= Renato Cioni =

Italian opera singer

Renato Cioni (photo with 1960 dedication)

Renato Cioni (15 April 1929 – 4 March 2014) was an Italian operatic lyric tenor, particularly associated with the Italian repertory.

Born in Portoferraio on the Isle of Elba, the son of a fisherman, Cioni received his main musical education at the Cherubini Conservatory in Florence. In 1956, as a result of winning an international voice contest organized by the Rome Opera, he made his stage debut at Spoleto, as Edgardo in Lucia di Lammermoor. Earlier that same year he had appeared as Pinkerton, in a television production of Madama Butterfly, opposite another debutante, Anna Moffo.

Cioni's career expanded thereafter, with debuts in such cities as Rome, Naples, Palermo, Venice, Genoa, Trieste, Bologna,
and Catania. He made his La Scala debut on 4 March 1961, as Pinkerton, under Gianandrea Gavazzeni.

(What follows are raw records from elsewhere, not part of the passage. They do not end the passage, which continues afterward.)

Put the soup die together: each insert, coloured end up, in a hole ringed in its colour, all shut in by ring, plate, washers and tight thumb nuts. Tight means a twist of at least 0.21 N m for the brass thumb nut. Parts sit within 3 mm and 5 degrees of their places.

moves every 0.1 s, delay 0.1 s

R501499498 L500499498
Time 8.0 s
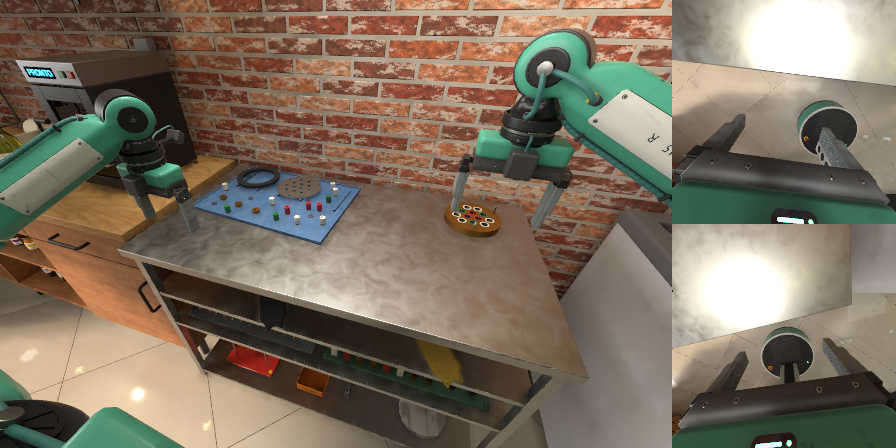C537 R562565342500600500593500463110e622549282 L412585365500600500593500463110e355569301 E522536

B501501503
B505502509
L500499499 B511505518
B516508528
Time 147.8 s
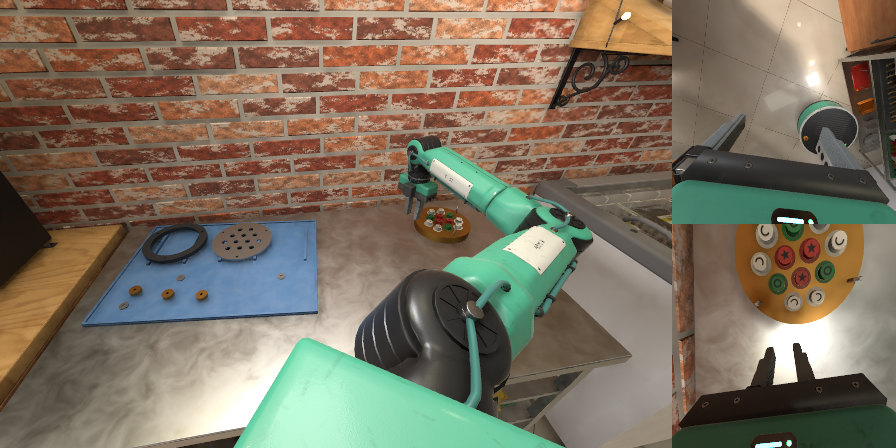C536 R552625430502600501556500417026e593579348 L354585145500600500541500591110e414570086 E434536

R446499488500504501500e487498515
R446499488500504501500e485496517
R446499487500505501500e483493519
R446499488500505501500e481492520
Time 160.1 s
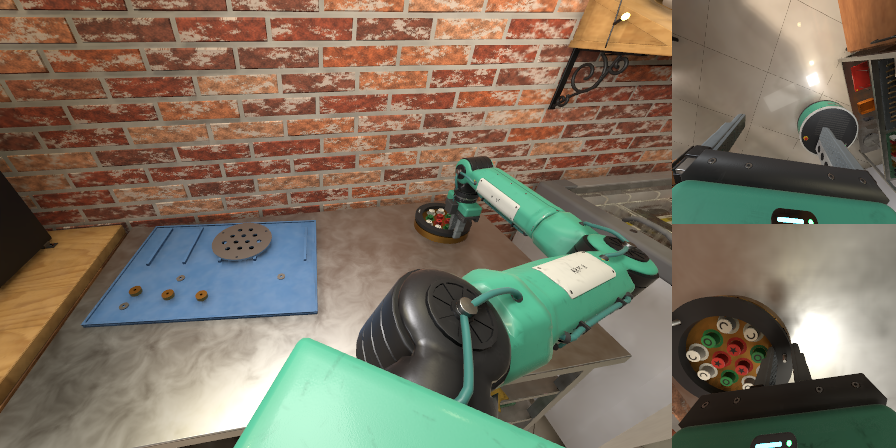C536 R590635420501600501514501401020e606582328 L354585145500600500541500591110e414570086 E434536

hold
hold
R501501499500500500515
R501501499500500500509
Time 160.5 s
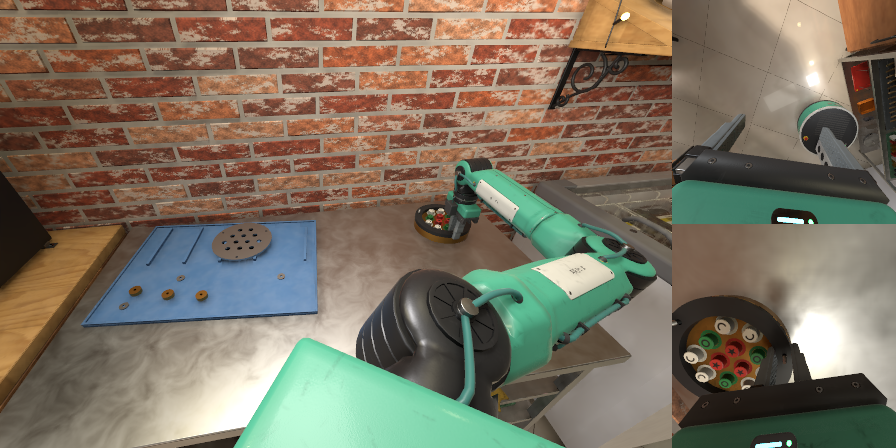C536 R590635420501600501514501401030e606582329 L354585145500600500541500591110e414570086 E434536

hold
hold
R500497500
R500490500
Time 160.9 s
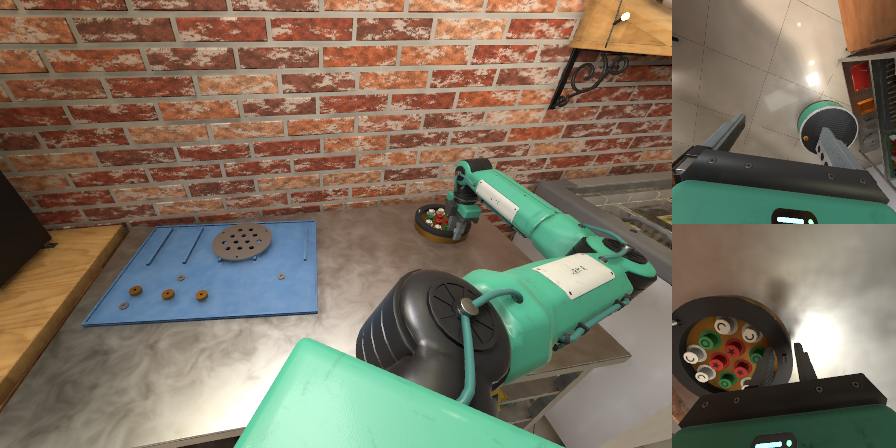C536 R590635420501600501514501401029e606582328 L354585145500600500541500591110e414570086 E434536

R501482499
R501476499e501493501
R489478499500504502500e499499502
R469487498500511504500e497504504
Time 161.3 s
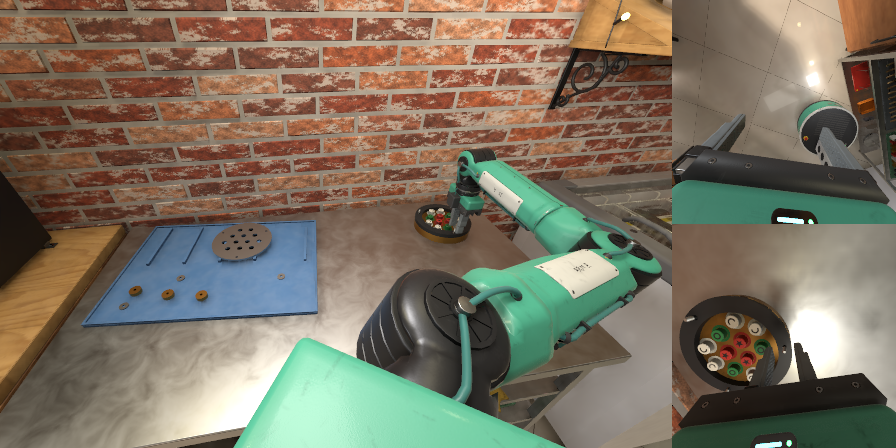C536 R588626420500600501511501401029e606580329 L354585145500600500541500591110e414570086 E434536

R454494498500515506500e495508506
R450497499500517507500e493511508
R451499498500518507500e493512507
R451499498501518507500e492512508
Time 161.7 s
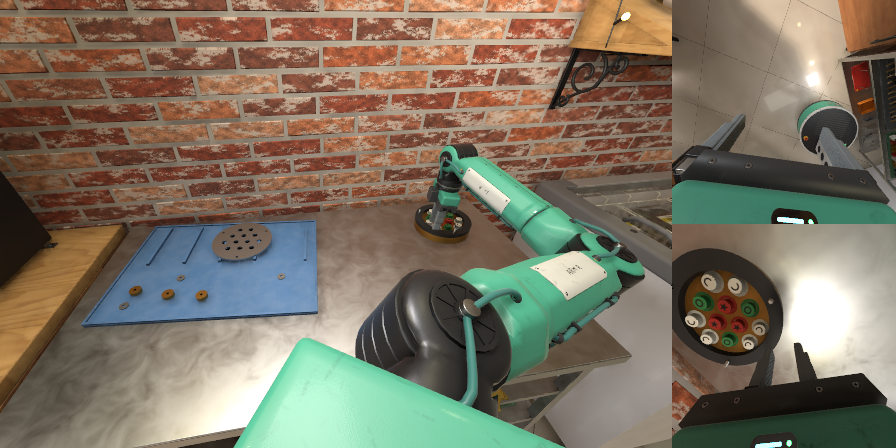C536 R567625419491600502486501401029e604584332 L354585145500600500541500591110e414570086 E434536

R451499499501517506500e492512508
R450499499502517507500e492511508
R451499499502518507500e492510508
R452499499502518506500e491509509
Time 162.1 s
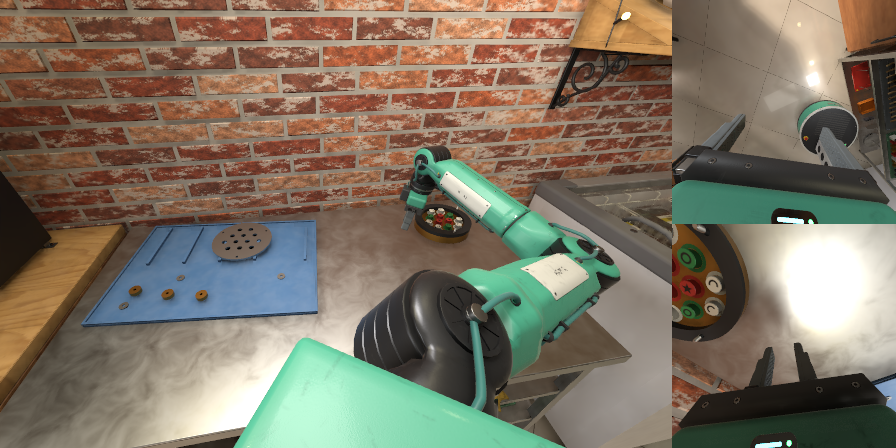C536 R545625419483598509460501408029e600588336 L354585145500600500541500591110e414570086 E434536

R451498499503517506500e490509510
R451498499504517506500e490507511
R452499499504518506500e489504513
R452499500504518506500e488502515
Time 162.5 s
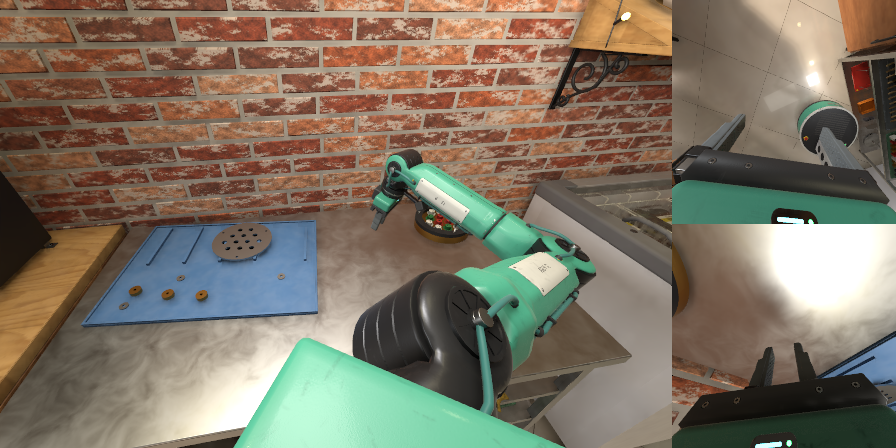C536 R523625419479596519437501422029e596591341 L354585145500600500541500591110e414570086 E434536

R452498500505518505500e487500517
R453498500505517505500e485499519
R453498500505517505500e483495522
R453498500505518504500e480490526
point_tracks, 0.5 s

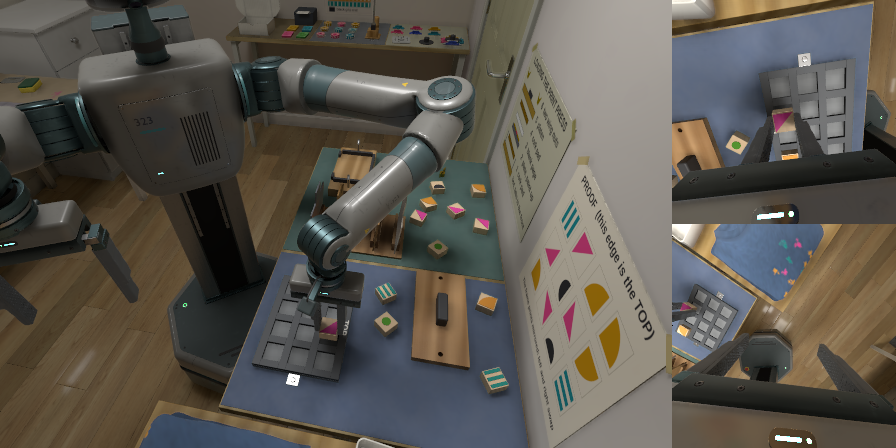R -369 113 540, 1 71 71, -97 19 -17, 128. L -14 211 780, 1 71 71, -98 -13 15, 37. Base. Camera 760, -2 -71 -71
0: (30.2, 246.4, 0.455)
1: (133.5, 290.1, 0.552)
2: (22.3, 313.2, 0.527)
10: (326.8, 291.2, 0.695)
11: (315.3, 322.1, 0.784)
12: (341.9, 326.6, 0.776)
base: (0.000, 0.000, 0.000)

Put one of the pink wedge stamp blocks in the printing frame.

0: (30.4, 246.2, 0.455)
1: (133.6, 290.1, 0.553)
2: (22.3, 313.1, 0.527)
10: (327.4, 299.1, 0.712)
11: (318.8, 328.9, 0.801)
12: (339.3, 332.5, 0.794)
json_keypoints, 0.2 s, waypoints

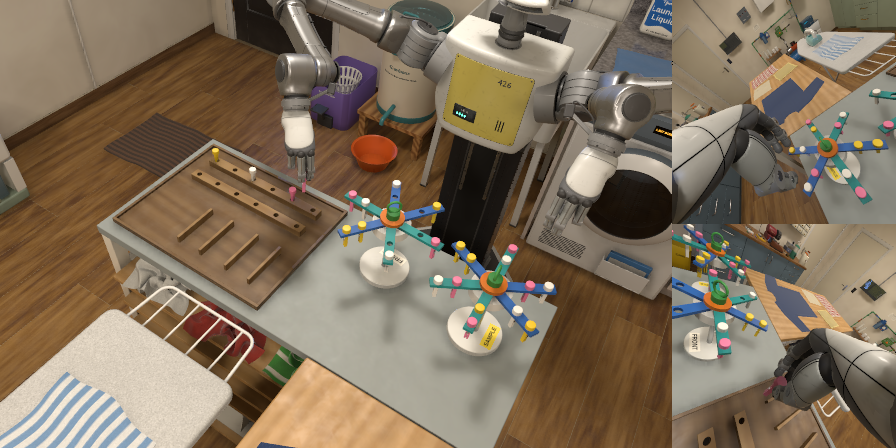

Outside of Italy, in 1959, Cioni made his American debut at the Academy of Music in Philadelphia, followed by a concert performance of Il duca d'Alba at Carnegie Hall in New York, which he had also sung earlier that year at the Spoleto Festival. He made his debut at the San Francisco Opera in 1961, as Edgardo. His UK debut was at the Royal Opera House, Covent Garden in 1962. His Metropolitan Opera was in 1970, as Pollione, opposite Joan Sutherland and Marilyn Horne.

Cioni made a number of commercial recordings of opera, including studio recordings of Lucia di Lammermoor and Rigoletto, opposite Joan Sutherland, in 1961. His 1964 performance at La Scala as Alfredo in La traviata, opposite Anna Moffo and Mario Sereni, under Herbert von Karajan was also released commercially. He appeared in the Italian show The Winner Is on 8 December 2012.

Cioni died in Portoferraio on 4 March 2014. His wife Loretta and their four children survive him.

==Sources==
- Biography taken from the original booklet of the 1961 studio recording of Lucia di Lammermoor with Joan Sutherland, under John Pritchard, plus additional information from Operissimo.com.